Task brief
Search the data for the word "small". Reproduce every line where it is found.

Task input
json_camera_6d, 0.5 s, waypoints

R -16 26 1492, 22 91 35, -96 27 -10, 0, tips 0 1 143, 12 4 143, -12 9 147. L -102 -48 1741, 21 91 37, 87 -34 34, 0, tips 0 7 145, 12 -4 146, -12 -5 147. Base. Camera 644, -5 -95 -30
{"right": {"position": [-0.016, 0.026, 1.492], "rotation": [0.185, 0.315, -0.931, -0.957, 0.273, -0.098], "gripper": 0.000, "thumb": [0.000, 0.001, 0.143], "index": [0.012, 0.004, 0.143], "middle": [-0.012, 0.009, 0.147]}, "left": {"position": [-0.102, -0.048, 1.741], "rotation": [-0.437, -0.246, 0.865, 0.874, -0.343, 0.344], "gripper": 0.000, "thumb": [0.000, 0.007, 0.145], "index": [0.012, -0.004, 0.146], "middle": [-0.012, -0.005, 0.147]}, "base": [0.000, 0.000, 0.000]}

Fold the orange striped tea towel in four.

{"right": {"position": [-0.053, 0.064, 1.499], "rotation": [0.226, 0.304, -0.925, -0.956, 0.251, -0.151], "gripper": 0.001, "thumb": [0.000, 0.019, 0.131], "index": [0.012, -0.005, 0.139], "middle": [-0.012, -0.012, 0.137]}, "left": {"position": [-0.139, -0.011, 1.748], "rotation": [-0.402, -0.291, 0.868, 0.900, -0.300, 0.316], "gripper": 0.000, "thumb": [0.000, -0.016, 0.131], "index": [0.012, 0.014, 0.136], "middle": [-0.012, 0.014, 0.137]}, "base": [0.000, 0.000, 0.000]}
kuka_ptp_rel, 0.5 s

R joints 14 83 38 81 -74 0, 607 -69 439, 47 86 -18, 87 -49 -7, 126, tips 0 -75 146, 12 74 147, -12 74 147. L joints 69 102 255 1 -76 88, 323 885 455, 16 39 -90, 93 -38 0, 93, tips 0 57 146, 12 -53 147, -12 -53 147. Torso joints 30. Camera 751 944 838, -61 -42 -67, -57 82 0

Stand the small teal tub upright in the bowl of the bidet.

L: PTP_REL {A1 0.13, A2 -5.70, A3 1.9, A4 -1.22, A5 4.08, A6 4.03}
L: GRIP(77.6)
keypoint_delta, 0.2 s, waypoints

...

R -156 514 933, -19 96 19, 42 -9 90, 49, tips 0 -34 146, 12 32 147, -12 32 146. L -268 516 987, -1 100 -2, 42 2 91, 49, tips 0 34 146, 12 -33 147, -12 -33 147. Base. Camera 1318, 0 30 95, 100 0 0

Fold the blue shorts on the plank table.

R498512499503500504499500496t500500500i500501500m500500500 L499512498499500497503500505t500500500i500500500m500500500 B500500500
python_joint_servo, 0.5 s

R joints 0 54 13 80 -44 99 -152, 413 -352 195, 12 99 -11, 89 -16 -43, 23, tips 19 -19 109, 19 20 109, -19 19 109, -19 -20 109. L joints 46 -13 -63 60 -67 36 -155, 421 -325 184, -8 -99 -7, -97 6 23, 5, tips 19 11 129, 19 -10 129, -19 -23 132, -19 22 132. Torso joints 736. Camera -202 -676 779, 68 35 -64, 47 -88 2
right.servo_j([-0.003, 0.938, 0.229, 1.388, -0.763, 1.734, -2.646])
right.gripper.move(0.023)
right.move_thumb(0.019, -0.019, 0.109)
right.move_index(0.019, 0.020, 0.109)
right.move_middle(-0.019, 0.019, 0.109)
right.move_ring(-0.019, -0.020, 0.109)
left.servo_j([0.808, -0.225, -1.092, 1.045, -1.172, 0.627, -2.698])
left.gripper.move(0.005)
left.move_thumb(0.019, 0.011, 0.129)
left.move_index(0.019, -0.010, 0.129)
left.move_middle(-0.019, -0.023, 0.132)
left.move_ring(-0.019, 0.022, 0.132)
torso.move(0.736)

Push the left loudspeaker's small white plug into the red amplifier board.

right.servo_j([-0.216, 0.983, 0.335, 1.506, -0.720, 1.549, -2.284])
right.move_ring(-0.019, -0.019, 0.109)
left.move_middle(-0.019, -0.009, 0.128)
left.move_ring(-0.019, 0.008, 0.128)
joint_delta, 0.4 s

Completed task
Stand the small teal tub upright in the bowl of the bidet.
Push the left loudspeaker's small white plug into the red amplifier board.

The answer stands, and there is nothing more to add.